Мысль, что его бывший тренер торчит в этой дыре, несколько его пугает. Он идет дальше, мимо кузовной мастерской и заброшенного курятника. Он все время спускается вниз, потому что поселок Маунт-Джадж расположен на восточном склоне горы Джадж, чей западный склон господствует над городом Бруэр. Хотя поселок и город смыкаются на шоссе, опоясывающем гору с юга и ведущем в Филадельфию, до которой от них пятьдесят миль, они никогда не сольются воедино, потому что гора подняла между ними свой широкий зеленый гребень протяженностью в две мили с севера на юг. В гору вгрызаются гравийные карьеры, кладбища и новые жилые кварталы, но выше определенной черты сохранились в неприкосновенности сотни акров леса, который поселковые мальчишки никак не могут до конца освоить. Шум автомобилей, ползущих на второй скорости по живописным серпантинам, уже вторгается в эти заросли. Однако на огромных пространствах нехоженого соснового бора усыпанная иглами земля, заглушая звуки, уходит все дальше и дальше ввысь под бесконечными зелеными туннелями, и кажется, что из безмолвия ты попадаешь куда-то еще пострашнее.
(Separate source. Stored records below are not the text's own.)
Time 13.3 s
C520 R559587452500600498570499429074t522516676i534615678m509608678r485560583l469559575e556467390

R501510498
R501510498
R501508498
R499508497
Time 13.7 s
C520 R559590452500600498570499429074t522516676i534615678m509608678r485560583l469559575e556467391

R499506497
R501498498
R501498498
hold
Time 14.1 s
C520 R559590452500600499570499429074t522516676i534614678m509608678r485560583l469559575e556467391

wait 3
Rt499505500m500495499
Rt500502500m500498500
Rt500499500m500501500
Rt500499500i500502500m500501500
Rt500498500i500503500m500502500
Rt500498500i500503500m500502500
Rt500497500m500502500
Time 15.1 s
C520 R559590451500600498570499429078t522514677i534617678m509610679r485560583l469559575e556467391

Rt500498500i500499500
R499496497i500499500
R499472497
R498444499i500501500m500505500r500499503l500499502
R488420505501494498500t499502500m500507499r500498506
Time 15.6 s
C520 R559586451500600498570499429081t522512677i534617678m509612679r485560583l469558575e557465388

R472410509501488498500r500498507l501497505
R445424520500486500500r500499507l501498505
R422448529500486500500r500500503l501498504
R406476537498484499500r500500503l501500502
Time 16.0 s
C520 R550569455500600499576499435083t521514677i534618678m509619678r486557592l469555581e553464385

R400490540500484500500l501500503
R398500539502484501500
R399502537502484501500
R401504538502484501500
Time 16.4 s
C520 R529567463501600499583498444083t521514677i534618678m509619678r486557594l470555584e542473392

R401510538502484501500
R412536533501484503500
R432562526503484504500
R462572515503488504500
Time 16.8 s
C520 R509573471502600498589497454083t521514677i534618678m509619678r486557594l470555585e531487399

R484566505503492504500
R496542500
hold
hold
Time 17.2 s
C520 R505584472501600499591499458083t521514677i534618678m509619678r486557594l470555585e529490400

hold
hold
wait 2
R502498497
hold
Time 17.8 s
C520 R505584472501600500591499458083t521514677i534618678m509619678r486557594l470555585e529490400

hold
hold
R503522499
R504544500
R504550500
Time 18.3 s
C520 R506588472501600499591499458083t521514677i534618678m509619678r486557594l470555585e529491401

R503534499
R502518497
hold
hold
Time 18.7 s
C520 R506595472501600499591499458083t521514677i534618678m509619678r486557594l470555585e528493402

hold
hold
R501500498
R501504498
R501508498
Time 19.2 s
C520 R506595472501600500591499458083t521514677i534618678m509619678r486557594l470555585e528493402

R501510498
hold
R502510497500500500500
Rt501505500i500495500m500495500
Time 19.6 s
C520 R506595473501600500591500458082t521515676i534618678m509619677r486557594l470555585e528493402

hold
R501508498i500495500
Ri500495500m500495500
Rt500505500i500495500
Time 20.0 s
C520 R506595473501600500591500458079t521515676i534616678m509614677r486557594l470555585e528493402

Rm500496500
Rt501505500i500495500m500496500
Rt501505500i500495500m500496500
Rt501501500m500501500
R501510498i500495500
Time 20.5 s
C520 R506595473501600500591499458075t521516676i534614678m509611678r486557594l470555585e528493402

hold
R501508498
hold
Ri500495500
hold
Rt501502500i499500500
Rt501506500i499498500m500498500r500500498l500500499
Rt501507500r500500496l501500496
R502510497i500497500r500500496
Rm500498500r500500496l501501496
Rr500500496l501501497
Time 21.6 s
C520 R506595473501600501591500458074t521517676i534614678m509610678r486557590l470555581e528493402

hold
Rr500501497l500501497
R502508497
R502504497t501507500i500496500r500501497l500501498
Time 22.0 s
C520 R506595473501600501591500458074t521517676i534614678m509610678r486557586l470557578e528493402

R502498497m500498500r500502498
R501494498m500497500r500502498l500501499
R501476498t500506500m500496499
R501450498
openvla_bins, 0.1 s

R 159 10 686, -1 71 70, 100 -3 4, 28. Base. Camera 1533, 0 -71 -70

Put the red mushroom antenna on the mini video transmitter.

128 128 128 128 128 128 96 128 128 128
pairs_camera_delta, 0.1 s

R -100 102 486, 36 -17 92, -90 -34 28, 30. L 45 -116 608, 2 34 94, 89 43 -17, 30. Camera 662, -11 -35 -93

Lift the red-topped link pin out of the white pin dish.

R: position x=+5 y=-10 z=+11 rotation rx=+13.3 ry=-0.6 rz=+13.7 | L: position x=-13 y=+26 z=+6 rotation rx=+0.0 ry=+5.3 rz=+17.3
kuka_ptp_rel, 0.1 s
А потом, наткнувшись на залитую солнцем поляну, которую ветви не потрудились скрыть, или на обвалившийся каменный погреб, вырытый каким-то храбрым великаном-поселенцем много сотен лет назад, ты и впрямь начинаешь дрожать от страха, словно след чужой жизни привлечет внимание к тебе и деревья, затаившие угрозу, оживут. Страх звенит в тебе, как набатный колокол, который ты не в силах заглушить, нарастает, и ты, сгорбившись, ускоряешь свой бег, но вот наконец раздается отчетливый скрежет, водитель приближающейся машины переключил передачу, и за стволами сосен забелели приземистые столбики дорожного ограждения. Наконец благополучно добравшись до твердого асфальта, ты стоишь и размышляешь: то ли пойти пешком вниз по дороге, то ли попроситься на попутную машину и доехать до гостиницы «Бельведер», купить там шоколадку и полюбоваться Бруэром — распростертым внизу, как ковер, красным городом, где дерево, жесть и даже красный кирпич выкрашены в оранжево-красный цвет глиняных горшков, непохожий на цвет никакого другого города в мире, но для окрестных ребят единственный цвет всех городов вообще.